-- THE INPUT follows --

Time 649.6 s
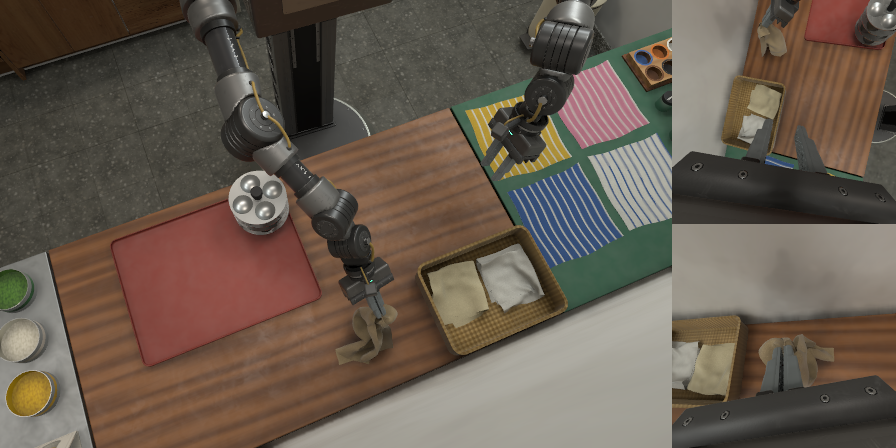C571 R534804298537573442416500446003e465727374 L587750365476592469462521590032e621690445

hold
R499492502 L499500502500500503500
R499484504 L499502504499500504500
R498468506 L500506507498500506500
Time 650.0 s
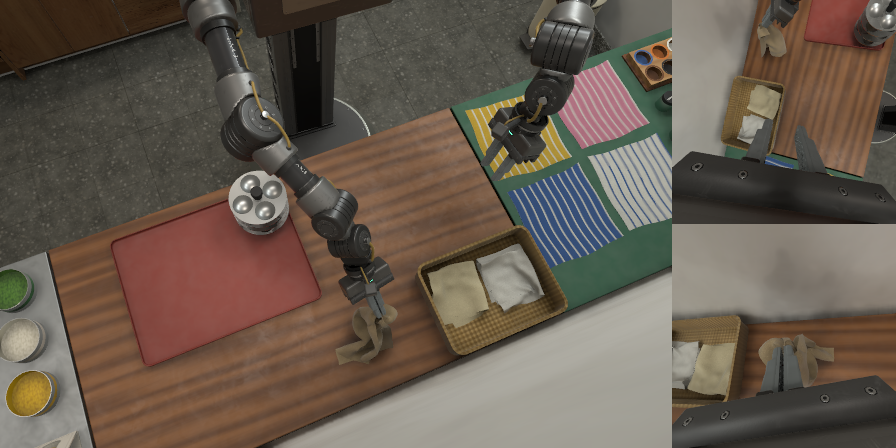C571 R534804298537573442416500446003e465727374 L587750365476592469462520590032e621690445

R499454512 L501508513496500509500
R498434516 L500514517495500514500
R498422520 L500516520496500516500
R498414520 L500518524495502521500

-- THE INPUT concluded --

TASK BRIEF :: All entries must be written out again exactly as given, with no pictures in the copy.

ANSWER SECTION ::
Time 649.6 s
C571 R534804298537573442416500446003e465727374 L587750365476592469462521590032e621690445

hold
R499492502 L499500502500500503500
R499484504 L499502504499500504500
R498468506 L500506507498500506500
Time 650.0 s
C571 R534804298537573442416500446003e465727374 L587750365476592469462520590032e621690445

R499454512 L501508513496500509500
R498434516 L500514517495500514500
R498422520 L500516520496500516500
R498414520 L500518524495502521500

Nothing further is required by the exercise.